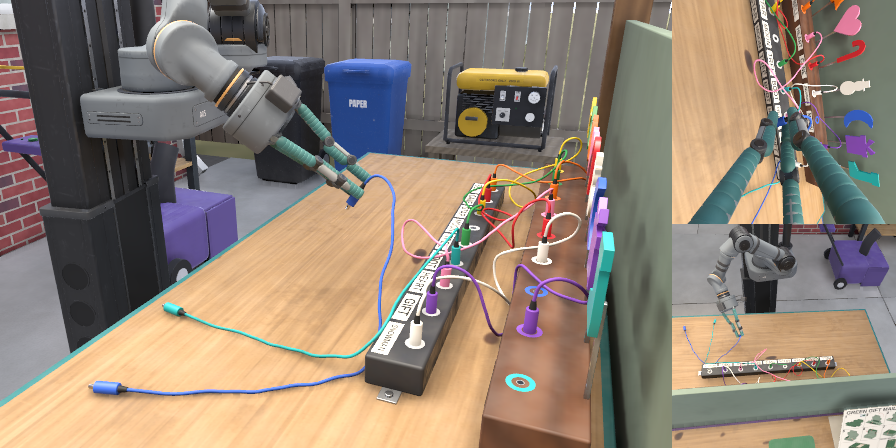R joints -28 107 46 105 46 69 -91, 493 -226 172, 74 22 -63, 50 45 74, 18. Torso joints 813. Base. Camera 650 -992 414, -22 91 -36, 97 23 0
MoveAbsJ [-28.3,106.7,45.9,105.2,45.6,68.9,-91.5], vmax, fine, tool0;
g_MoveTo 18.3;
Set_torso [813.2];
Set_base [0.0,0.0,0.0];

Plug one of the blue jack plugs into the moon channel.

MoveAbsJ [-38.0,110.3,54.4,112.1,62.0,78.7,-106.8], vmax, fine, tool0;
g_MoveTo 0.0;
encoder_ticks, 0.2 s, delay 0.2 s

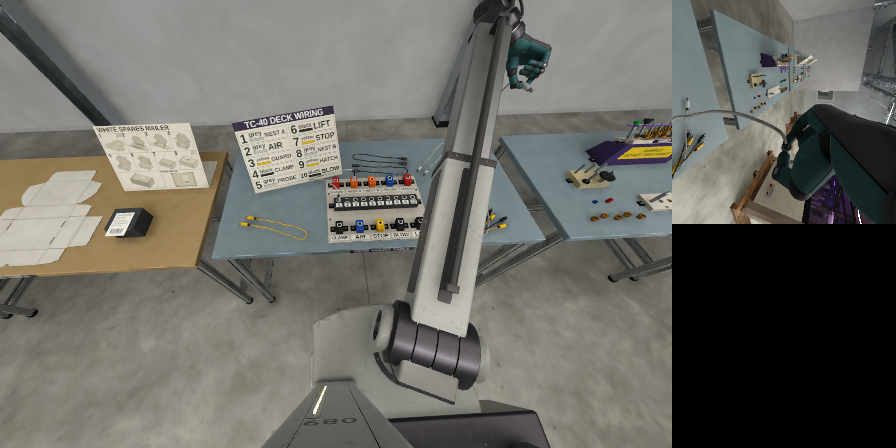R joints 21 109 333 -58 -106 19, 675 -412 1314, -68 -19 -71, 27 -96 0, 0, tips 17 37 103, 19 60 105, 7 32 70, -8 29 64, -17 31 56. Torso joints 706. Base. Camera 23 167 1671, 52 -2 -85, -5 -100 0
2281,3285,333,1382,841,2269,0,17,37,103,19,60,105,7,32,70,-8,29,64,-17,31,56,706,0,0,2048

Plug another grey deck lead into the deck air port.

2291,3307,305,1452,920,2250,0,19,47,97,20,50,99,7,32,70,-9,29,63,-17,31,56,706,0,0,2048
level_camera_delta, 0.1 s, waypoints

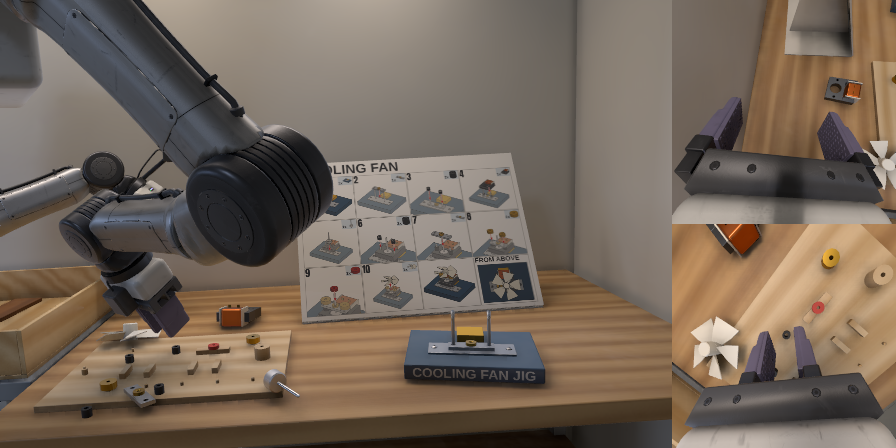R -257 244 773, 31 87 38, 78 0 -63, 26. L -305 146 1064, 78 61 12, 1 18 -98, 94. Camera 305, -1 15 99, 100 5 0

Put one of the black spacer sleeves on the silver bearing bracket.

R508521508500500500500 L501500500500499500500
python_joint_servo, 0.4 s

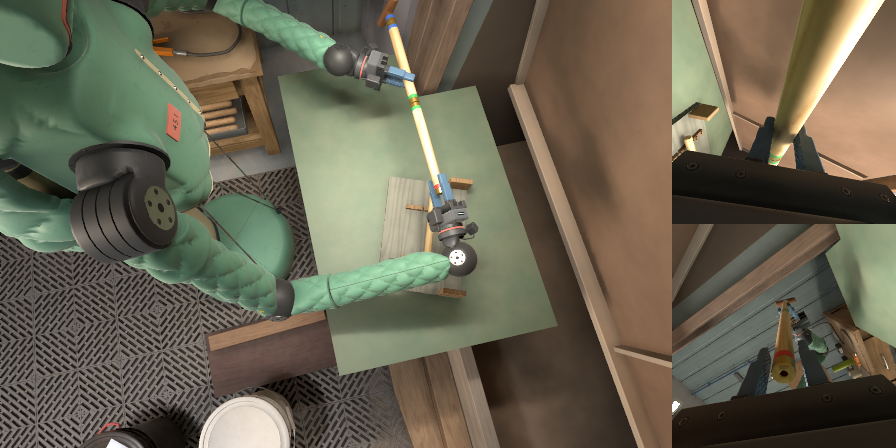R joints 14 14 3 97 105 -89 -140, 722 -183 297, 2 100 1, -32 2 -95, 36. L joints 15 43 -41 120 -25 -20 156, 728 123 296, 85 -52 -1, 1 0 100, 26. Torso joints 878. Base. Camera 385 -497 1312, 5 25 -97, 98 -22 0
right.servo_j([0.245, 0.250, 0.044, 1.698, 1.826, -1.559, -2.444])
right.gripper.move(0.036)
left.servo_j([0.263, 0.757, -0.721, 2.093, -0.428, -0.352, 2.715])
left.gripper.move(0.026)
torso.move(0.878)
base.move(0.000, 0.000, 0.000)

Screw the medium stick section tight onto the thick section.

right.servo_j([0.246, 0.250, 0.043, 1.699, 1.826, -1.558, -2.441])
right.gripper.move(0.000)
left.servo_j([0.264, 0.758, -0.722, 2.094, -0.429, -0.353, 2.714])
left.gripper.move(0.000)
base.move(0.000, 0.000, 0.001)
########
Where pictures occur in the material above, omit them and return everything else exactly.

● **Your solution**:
R joints -28 107 46 105 46 69 -91, 493 -226 172, 74 22 -63, 50 45 74, 18. Torso joints 813. Base. Camera 650 -992 414, -22 91 -36, 97 23 0
MoveAbsJ [-28.3,106.7,45.9,105.2,45.6,68.9,-91.5], vmax, fine, tool0;
g_MoveTo 18.3;
Set_torso [813.2];
Set_base [0.0,0.0,0.0];

Plug one of the blue jack plugs into the moon channel.

MoveAbsJ [-38.0,110.3,54.4,112.1,62.0,78.7,-106.8], vmax, fine, tool0;
g_MoveTo 0.0;
encoder_ticks, 0.2 s, delay 0.2 s

R joints 21 109 333 -58 -106 19, 675 -412 1314, -68 -19 -71, 27 -96 0, 0, tips 17 37 103, 19 60 105, 7 32 70, -8 29 64, -17 31 56. Torso joints 706. Base. Camera 23 167 1671, 52 -2 -85, -5 -100 0
2281,3285,333,1382,841,2269,0,17,37,103,19,60,105,7,32,70,-8,29,64,-17,31,56,706,0,0,2048

Plug another grey deck lead into the deck air port.

2291,3307,305,1452,920,2250,0,19,47,97,20,50,99,7,32,70,-9,29,63,-17,31,56,706,0,0,2048
level_camera_delta, 0.1 s, waypoints

R -257 244 773, 31 87 38, 78 0 -63, 26. L -305 146 1064, 78 61 12, 1 18 -98, 94. Camera 305, -1 15 99, 100 5 0

Put one of the black spacer sleeves on the silver bearing bracket.

R508521508500500500500 L501500500500499500500
python_joint_servo, 0.4 s

R joints 14 14 3 97 105 -89 -140, 722 -183 297, 2 100 1, -32 2 -95, 36. L joints 15 43 -41 120 -25 -20 156, 728 123 296, 85 -52 -1, 1 0 100, 26. Torso joints 878. Base. Camera 385 -497 1312, 5 25 -97, 98 -22 0
right.servo_j([0.245, 0.250, 0.044, 1.698, 1.826, -1.559, -2.444])
right.gripper.move(0.036)
left.servo_j([0.263, 0.757, -0.721, 2.093, -0.428, -0.352, 2.715])
left.gripper.move(0.026)
torso.move(0.878)
base.move(0.000, 0.000, 0.000)

Screw the medium stick section tight onto the thick section.

right.servo_j([0.246, 0.250, 0.043, 1.699, 1.826, -1.558, -2.441])
right.gripper.move(0.000)
left.servo_j([0.264, 0.758, -0.722, 2.094, -0.429, -0.353, 2.714])
left.gripper.move(0.000)
base.move(0.000, 0.000, 0.001)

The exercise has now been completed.